Kabid P2P Dinkes OKU, Andi Prapto. Eko/Palpos.id--

BATURAJA, PALPOS.ID - Dinas Kesehatan (Dinkes) Kabupaten Ogan Komering Ulu (OKU), menangani sebanyak 190 kasus Gigitan Hewan Penular Rabies (GHPR) yang dialami masyarakat di wilayah itu sepanjang tahun 2023.

"Selama Januari-Desember 2023 tercatat sebanyak 190 kasus GHPR," kata Kepala Bidang Pencegahan dan Pengendalian Penyakit Dinkes OKU, Andi Prapto, Kamis 25 Januari 2024.

Dia mengemukakan, kasus gigitan hewan rabies tersebut terdiri atas 100 kasus gigitan hewan anjing, 77 kucing dan 13 ekor akibat gigitan kera.

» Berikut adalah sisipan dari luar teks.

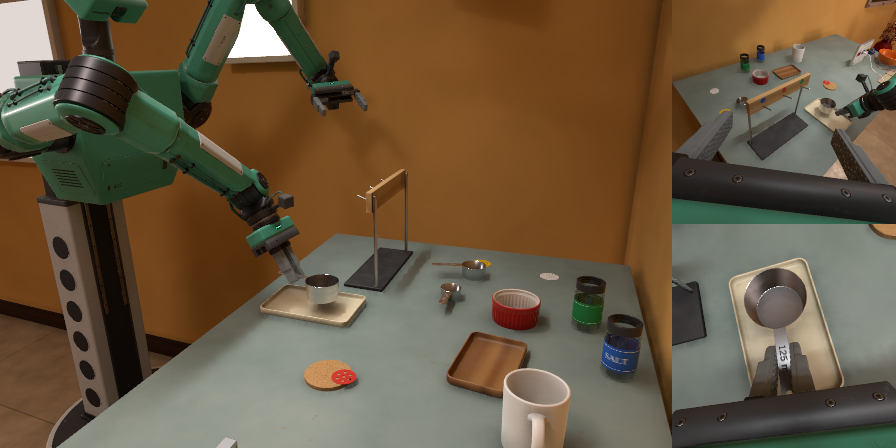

"Pasien yang mengalami gigitan hewan rabies ini mulai dari pasien dewasa hingga anak-anak. Kabar baiknya tidak ada yang meninggal dunia," katanya.

BACA JUGA:Dinkes OKU Gencarkan Penyuluhan Kesehatan di Sekolah

BACA JUGA:Dinkes Minta Warga OKU Terapkan Prokes Cegah Penyebaran COVID-19

Andi menjelaskan, pertolongan pertama pada kasus gigitan hewan rabies atau anjing gila tersebut yaitu dengan memberikan suntikan vaksin VAR yang tersedia di seluruh puskesmas guna membangkitkan sistem imunitas tubuh terhadap pasien yang terinfeksi virus tersebut.

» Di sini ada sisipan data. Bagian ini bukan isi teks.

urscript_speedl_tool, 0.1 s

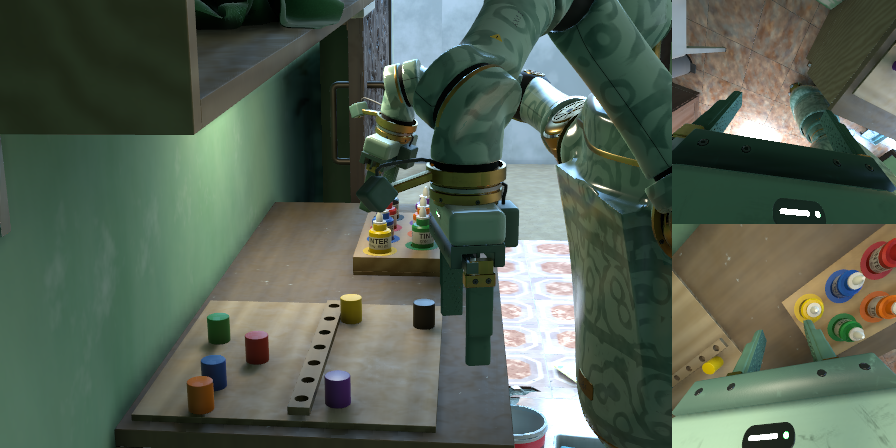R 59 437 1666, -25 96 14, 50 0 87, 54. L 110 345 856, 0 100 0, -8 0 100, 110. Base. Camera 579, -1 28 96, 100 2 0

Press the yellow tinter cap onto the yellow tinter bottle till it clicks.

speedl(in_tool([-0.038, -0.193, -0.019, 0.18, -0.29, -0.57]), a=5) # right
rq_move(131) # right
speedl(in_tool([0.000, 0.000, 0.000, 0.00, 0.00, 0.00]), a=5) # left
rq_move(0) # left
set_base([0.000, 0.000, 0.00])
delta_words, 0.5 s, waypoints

Disediakannya vaksin VAR di seluruh puskesmas ini merupakan salah satu upaya untuk menanggulangi kasus rabies di Kabupaten OKU agar tidak menimbulkan korban jiwa.

Sebagai upaya penanggulangan, lanjut dia, pihaknya pun mengoptimalkan fungsi Puskesmas Rabies Center dalam mengatasi kasus GHPR agar korban segera mendapat perawatan medis.

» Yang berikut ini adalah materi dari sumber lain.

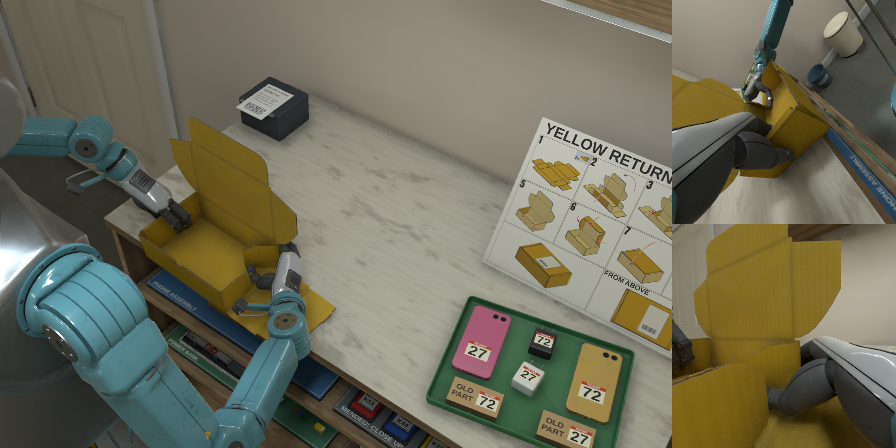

Tempat pelayanan kesehatan ini disiapkan pemerintah daerah agar warga yang terkena gigitan hewan pembawa virus rabies segera mendapat penanganan medis hingga tidak berujung pada kematian

"Puskesmas Rabies Center atau pusat pelayanan rabies saat ini terbentuk di tiga kecamatan meliputi Puskesmas Tanjung Agung, Peninjauan dan Kecamatan Pengandonan," ujarnya. (***)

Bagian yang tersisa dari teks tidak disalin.